Les Gafa n’échapperont plus à l’impôt

L’OCDE peine à rassembler des Etats désireux de taxer au plus vite les services digitaux.
Annick Masounave
Google
La Commission veut taxer les Gafa (Google, Amazon, Facebook, Apple) à hauteur de 3 % de leurs revenus.  -  Bloomberg

C’est un fait, l’âge d’or de la fiscalité zéro, pour les multinationales du numérique, a pris fin. La Commission européenne estime que le taux d’imposition effectif des entreprises numériques dans l’Union européenne (UE) est inférieur de moitié à celui des entreprises traditionnelles (voir l’illustration), avec la bénédiction de quelques Etats membres. La fiscalité de sept d’entre eux, jugée agressive, a été dénoncée dans le cadre du « semestre européen ».

Certains accords fiscaux ont fait l’objet d’enquêtes de la part de la Commission, qui les a dans certains cas condamnés. C’est le cas de l’Irlande, à qui Bruxelles a demandé en août 2016 de récupérer 13 milliards d’euros auprès d’Apple. Un constat qui a poussé la Commission à relancer le projet d’assiette d’imposition commune dès octobre 2016. Le 15 mars, le Parlement européen s’est prononcé en faveur de l’harmonisation de l’assiette fiscale, et de la mise en place d’un guichet d’imposition unique pour les multinationales. L’un des enjeux de cette réforme est la mise à jour de la définition d’un établissement permanent. Historiquement liée à une présence physique, cette notion ne correspond pas au fonctionnement de l’économie digitale, par essence délocalisable.

Bruxelles a souhaité adopter des mesures de court terme, en introduisant une taxe indirecte sur les revenus générés par les activités digitales. L’Italie et le Royaume-Uni ont déjà adopté des mesures afin de taxer qui les transactions BtoB, qui les royalties. La Commission justifie cette mesure de court terme par la volonté de proposer un cadre réglementaire harmonisé et une sécurité juridique à ceux des Etats membres qui souhaiteraient légiférer sans attendre.

Ce projet de taxe sur les services digitaux (DST) a été présenté le 21 mars, il devrait, selon la Commission, concerner quelques centaines d’entreprises. « Dans le meilleur des cas, la taxe ne serait pas mise en œuvre avant le 1er janvier 2020. En parallèle, nous serons en train de stabiliser les derniers paramètres de la solution de long terme », selon Valère Moutarlier, directeur fiscalité directe, coordination fiscale, analyse économique et évaluation à la Direction générale Fiscalité et Union douanière de la Commission. « Les prochaines échéances permettront de savoir si un consensus à 27 est possible.
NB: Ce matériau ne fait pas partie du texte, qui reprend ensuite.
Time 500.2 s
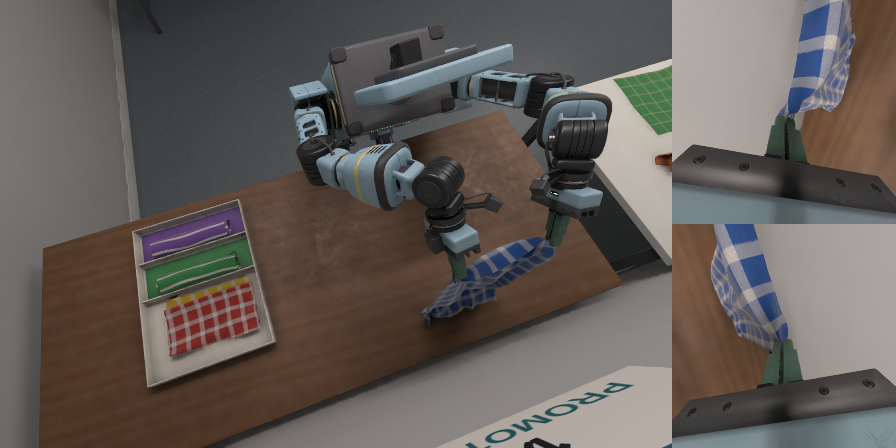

Tout va se jouer d’ici au mois de juin, à l’occasion du sommet des chefs d’Etat, le 23 mars, et du sommet Ecofin informel, le 24 avril », poursuit-il. Bien que la Commission n’y soit pas favorable, certains Etats n’excluent pas de recourir à une procédure de coopération renforcée. « L’objectif est de mettre le pied à l’étrier avec un projet réaliste, qui sera affiné dans le temps. Nous savons que certains Etats sont opposés au projet. Nous espérons cependant que le contexte va nous aider à emporter leur adhésion », précise-t-on à Bercy.

Des réformes en ordre dispersé

Au niveau international, le G20 a placé les travaux sous l’égide de l’OCDE (Organisation de coopération et de développement économiques). Cent treize juridictions collaborent à la définition d’un cadre visant à encadrer l’optimisation fiscale, qui chaque année prive les Etats de 250 milliards de dollars de recettes fiscales. L’organisation voit d’un mauvais œil des réformes qui désormais avancent en ordre dispersé. « Nous prenons acte de la volonté de l’Union européenne d’inscrire ses travaux de long terme dans le cadre des travaux de l’OCDE », a déclaré Pascal Saint-Amans, directeur du Centre de politique et d’administration fiscales (CTP) de l’OCDE. Outre la Commission européenne, l’IRS (Internal Revenue Service) américain devrait prochainement publier ses propres règles. L’Inde a déjà mis en place un prélèvement visant à équilibrer le taux d’imposition effectif des entreprises du numérique fin 2017.

Dans le pré-rapport remis le 16 mars aux ministres du G20 Finances, l’OCDE s’est contentée de décrire les différentes pistes encore à l’étude. Les échanges ne permettent pas aujourd’hui de dégager un consensus sur la définition même d’établissement numérique, socle de toute réforme fiscale. De même, la collecte de données personnelles, créatrice de valeur pour certains, est considérée par d’autres – dont les Etats-Unis – comme une simple étape du processus de production. L’OCDE prévoit de publier des propositions concrètes en 2020. « Nous espérons parvenir à un consensus et devenir l’adulte dans la pièce », a conclu Pascal Saint-Amans.